My first knowledge of Danny was that he had made Ivo happy. That bothered me far more than it should have. I would have preferred that he and Ivo had been "companions", as Ivo and I now were. The fact that Danny had meant something to Ivo upset me. I immediately went on the defensive, reminding myself that I didn't love Ivo, that ours was a relationship of convenience, that he was older than me so of course he had had someone before me. But the two serene faces gazing at me from the photo rattled me. I felt threatened though I couldn't understand why. My security in knowing that Ivo worshipped the ground I walked upon was shaken. Suddenly there was somebody else, somebody he loved a sight bit more than he loved me.

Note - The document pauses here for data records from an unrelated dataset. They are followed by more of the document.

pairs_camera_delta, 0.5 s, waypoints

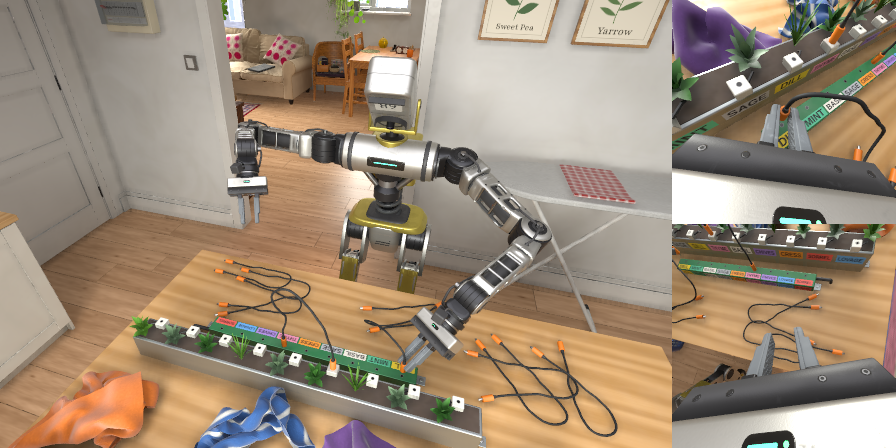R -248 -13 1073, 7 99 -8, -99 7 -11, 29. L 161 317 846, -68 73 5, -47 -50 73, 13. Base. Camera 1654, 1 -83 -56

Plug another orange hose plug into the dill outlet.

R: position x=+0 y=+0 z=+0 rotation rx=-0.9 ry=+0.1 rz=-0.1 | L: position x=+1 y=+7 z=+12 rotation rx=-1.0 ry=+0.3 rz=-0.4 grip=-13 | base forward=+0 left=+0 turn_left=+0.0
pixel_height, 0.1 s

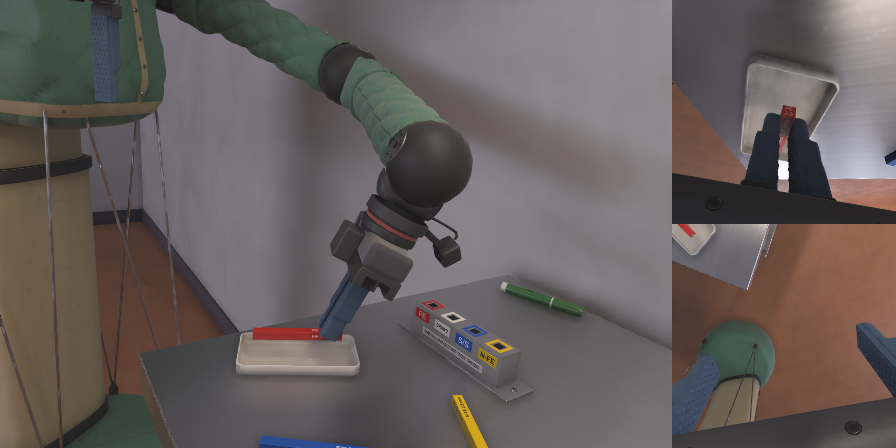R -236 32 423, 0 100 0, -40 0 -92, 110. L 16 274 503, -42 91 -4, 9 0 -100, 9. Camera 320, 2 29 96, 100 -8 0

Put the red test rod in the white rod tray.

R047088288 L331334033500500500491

I had to find out who Danny was.
Like Pandora opening that fateful box, I dug through the rest of the drawer, unearthing more and more evidence of the love affair between the silent boy and Ivo. I compiled the photographs in chronological order and moved on to sift the contents of the next drawer. This was a treasure trove. More pictures and oh so many other things. Letters and video cassettes and journals and diplomas. Daniel Carlos Reyes was unleashed from the lifeless lowboy, spilling like the ink of his uneven scrawl to the floor around me.
My ghost had found me. I would be haunted for the rest of my life.